そもそもコギャルが集まった渋谷と言う街自体が、1980年代にセゾンと東急が競い合って発展し、東京の、日本の、バブル文化の繁栄が凝縮された場所だった。彼女らが路上で食べたクレープは1980年代に原宿で流行ったものだし、ハーゲンダッツ路面店のアイスクリームは1990年初頭に六本木で流行ったものだった。コギャルがギャルサーで踊った「パラパラ」は、ディスコの延命に貢献しただろう。
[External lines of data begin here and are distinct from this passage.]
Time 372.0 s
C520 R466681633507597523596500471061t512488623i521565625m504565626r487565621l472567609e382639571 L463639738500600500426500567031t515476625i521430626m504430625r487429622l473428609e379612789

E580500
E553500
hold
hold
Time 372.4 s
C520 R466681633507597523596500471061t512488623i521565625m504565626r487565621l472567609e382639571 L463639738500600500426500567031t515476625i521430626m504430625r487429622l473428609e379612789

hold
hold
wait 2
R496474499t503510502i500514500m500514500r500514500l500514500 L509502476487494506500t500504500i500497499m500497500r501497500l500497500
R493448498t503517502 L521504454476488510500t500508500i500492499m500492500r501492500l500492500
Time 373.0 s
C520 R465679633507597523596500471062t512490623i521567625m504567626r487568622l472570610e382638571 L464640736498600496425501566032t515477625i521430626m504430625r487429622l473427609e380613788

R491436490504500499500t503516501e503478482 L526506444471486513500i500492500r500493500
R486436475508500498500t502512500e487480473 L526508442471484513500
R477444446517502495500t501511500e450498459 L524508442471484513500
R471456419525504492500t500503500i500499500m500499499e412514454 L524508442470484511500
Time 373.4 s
食べ物、雑貨、化粧品、服装、娯楽施設、メディア・・・あげればきりがないが、コギャルが消費する文化の大半は、バブル期にワンレンボディコンやその財布のアッシーメッシー君から搾取してガッポリ儲けていた業者がそのまんま提供していて、売り物を平成式にアレンジしたものばかりだった。バブル期に存在しなかったものといえば携帯電話とルーズソックスくらいではないか。もちろん彼女らは卒業すると、制服を脱ぎ、晴れて「子ギャル」から大人の若い女性としての「ギャル」に進化し、今まで以上に、大学のサークルなどでバブル時代から引き継がれている青春を謳歌したのである。
さとり世代の女子高校生はバブルの終焉
現在の女子高校生にはコギャルは存在しない。
厚化粧はしなくなったし、ルーズソックスは誰も履いていない。埼玉に行けばまだいるかもしれないが、じきに消滅すると思われる。これは完全なるバブル文化の衰退だと思わないか。
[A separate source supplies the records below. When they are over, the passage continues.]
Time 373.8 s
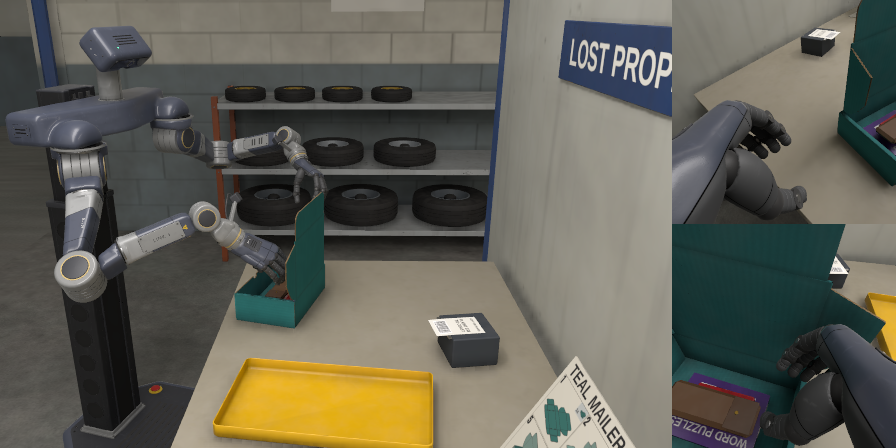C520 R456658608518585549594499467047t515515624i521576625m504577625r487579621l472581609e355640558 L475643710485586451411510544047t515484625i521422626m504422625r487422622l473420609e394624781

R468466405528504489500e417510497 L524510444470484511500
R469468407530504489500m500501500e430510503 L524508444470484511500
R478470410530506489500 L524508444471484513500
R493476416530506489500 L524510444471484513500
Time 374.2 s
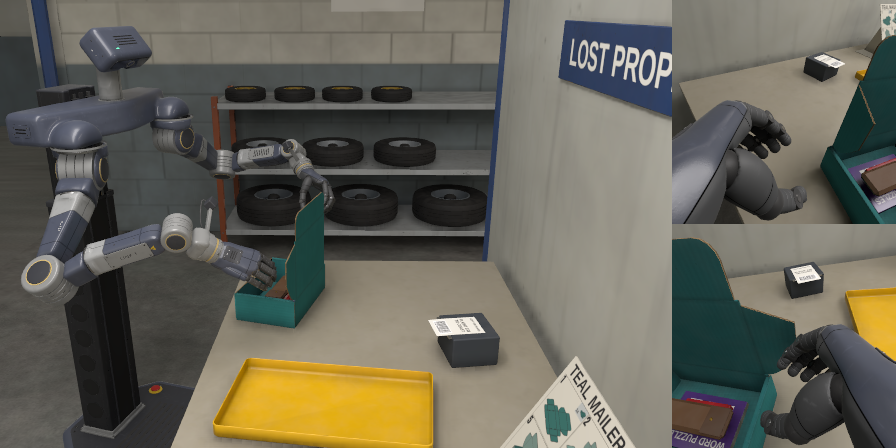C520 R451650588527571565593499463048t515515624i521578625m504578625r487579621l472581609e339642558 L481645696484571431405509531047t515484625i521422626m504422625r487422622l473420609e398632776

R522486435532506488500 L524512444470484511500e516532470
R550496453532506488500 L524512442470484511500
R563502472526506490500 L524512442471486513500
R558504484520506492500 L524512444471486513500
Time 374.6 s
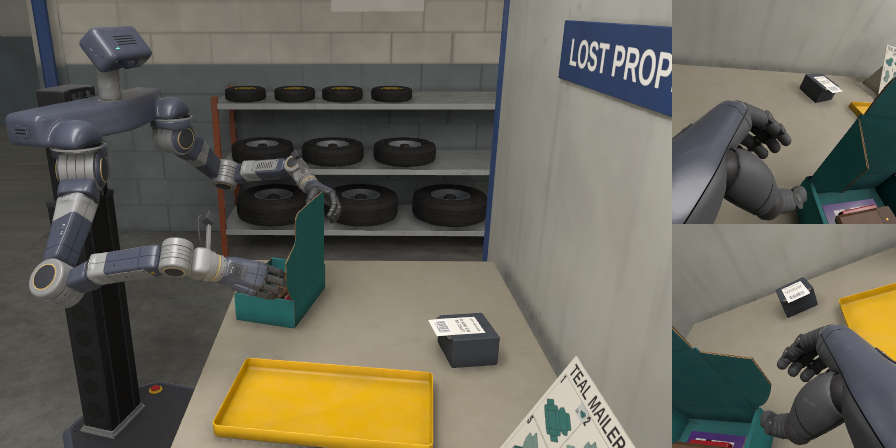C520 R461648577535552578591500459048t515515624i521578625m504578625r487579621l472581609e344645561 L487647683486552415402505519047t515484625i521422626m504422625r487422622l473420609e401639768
たとえば今、女子高校生がどこにもっとも屯しているかご存知だろうか。「スシロー」である。安く食事ができてデザートも手に入れられる。椅子はふかふかで心地よくて、お茶はタダで飲み放題、2人~6人まで同じテーブルをともにできるので、都合がいいのだ。コギャル以前の清楚だった頃の女子高校生が、少女漫画に影響されてデニーズでパフェをつついていたことを考えるとずいぶんと娯楽のクオリティが下がっている。
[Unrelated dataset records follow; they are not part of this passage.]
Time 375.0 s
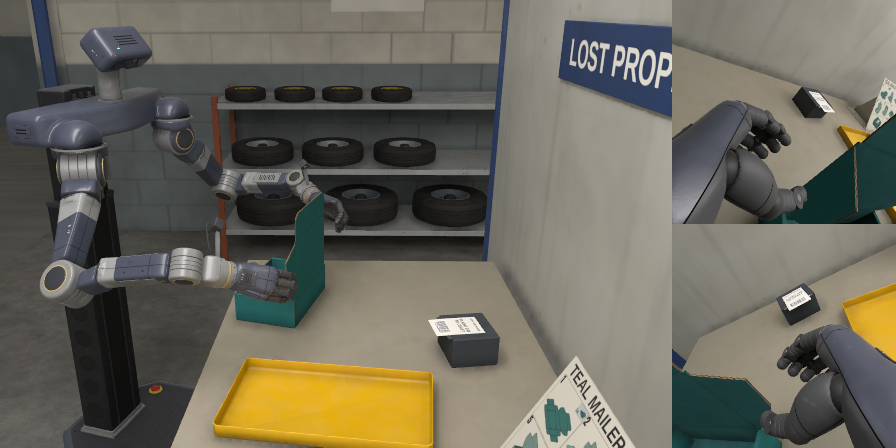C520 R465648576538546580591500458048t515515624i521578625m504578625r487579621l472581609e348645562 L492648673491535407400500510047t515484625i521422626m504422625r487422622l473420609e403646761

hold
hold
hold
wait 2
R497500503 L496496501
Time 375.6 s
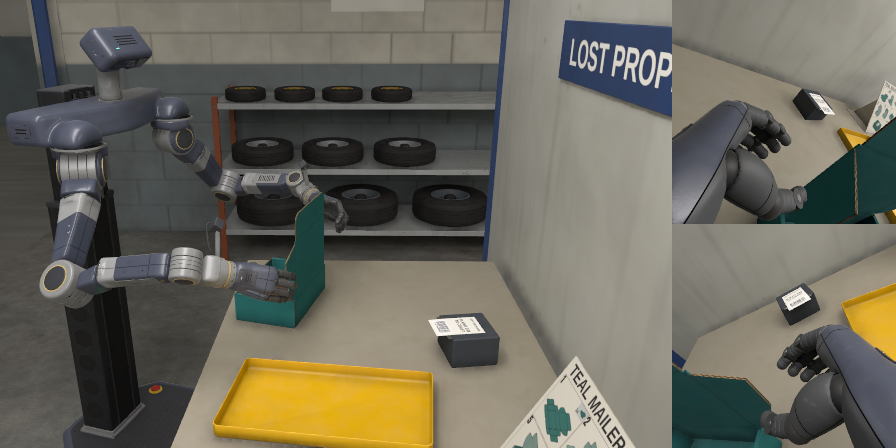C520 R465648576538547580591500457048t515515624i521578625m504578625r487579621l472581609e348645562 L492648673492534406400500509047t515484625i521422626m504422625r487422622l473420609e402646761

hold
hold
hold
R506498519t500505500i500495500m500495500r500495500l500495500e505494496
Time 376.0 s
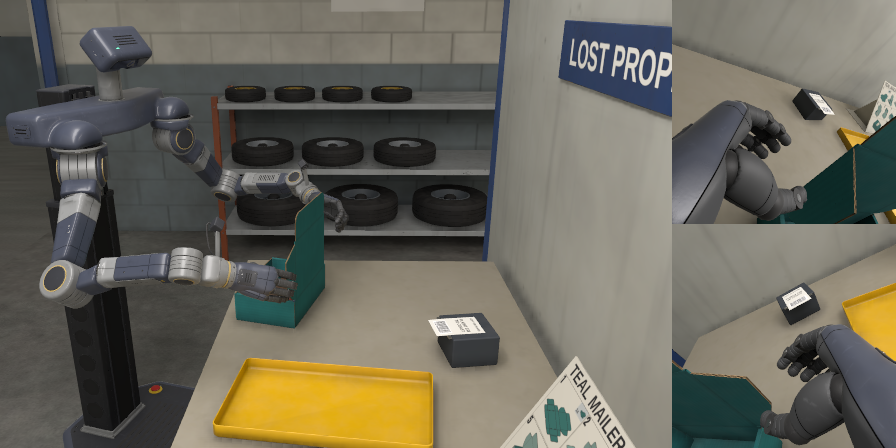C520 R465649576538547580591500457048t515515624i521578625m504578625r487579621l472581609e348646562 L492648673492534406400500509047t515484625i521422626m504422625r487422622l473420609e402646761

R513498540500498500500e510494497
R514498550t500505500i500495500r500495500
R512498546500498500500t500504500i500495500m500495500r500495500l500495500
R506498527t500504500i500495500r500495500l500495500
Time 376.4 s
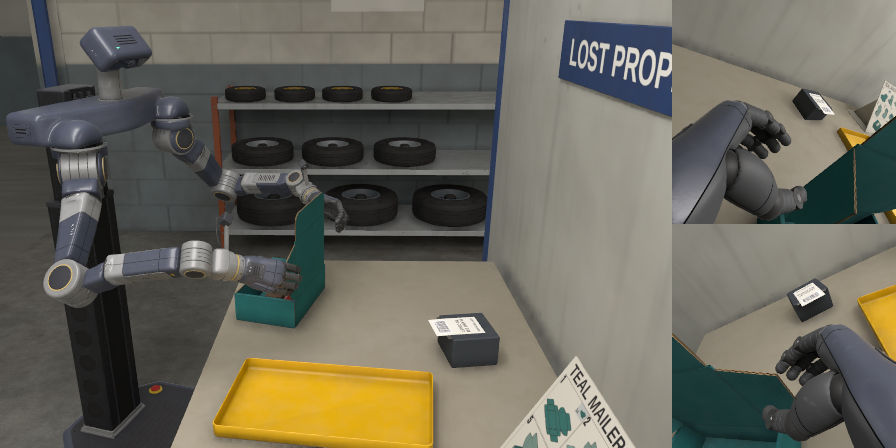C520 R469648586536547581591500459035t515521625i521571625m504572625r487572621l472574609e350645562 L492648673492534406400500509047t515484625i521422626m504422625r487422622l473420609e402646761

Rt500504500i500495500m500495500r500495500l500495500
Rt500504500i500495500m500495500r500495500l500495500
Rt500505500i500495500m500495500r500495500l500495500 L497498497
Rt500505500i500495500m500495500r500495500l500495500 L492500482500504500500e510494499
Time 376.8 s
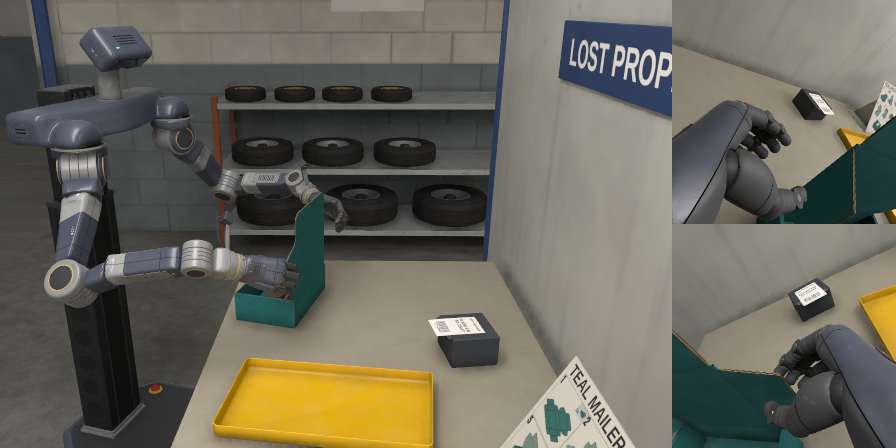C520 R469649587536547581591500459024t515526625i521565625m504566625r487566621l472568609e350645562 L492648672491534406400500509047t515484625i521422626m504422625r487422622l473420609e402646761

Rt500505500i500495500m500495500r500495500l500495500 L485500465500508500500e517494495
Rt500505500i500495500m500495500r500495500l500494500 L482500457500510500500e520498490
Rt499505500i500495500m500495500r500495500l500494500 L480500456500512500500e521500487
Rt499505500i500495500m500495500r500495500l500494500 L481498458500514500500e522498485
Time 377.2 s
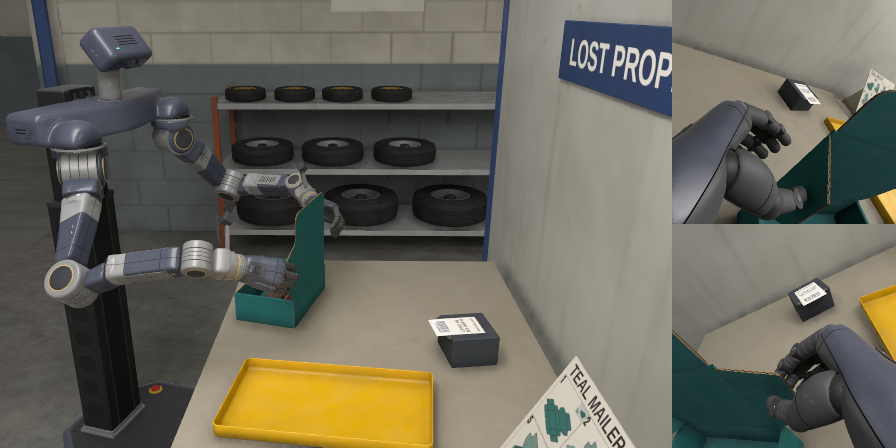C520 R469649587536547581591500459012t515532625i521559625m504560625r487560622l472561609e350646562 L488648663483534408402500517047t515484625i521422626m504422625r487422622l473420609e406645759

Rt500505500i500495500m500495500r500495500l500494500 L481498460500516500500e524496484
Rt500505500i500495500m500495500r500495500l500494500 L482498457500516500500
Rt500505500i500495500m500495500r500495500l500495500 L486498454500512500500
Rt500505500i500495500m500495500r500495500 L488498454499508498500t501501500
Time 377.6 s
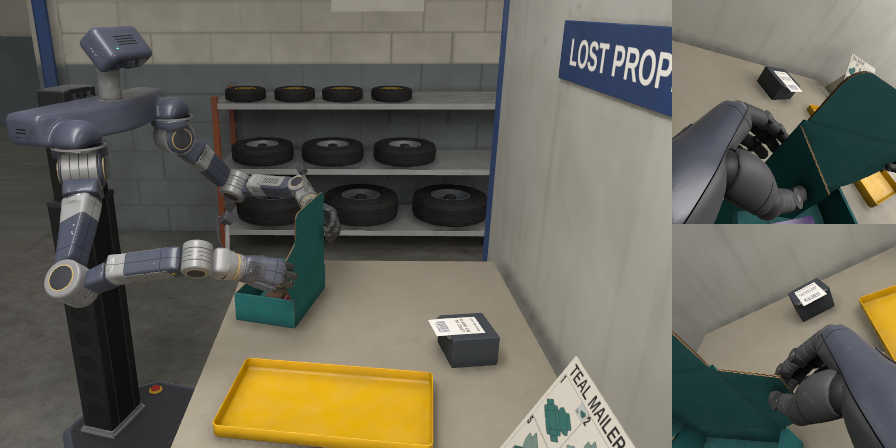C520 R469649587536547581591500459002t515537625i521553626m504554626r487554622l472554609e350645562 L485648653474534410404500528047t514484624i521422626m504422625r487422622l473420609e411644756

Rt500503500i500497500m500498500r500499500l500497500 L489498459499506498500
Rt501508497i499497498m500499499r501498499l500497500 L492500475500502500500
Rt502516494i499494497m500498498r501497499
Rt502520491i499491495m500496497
タイツを履いた女子高校生がやたら多いのはかわいいからではなく単純に保温性が高いから履いているにすぎない。通学用の革靴を卒業後もファッションアイテムにするのも、靴を買う無駄遣いに興味を示さないからだ。量産型女子大生はかくして生まれるわけである。それじゃああまりにも華が無いからと髪の毛くらいは染めるが、それ以上のことは何もしない。
バブルの文化は極端に言えば「成上った日本人のカネの無駄遣い」である。真夏に莫大な冷房代を浪費してゲレンデを再現するザウスなんてまさに資源と資金をすさまじく浪費していたわけで、無駄遣いしたところで対して面白くないと気付いたからあらゆる文化が廃れたにすぎない。
それに比べれば、体験するまでもなくその文化の程度について悟ってしまい、徹底的に合理的に生きる今の女子高校生の方がよっぽど彼らの親世代よりも賢者なのだ。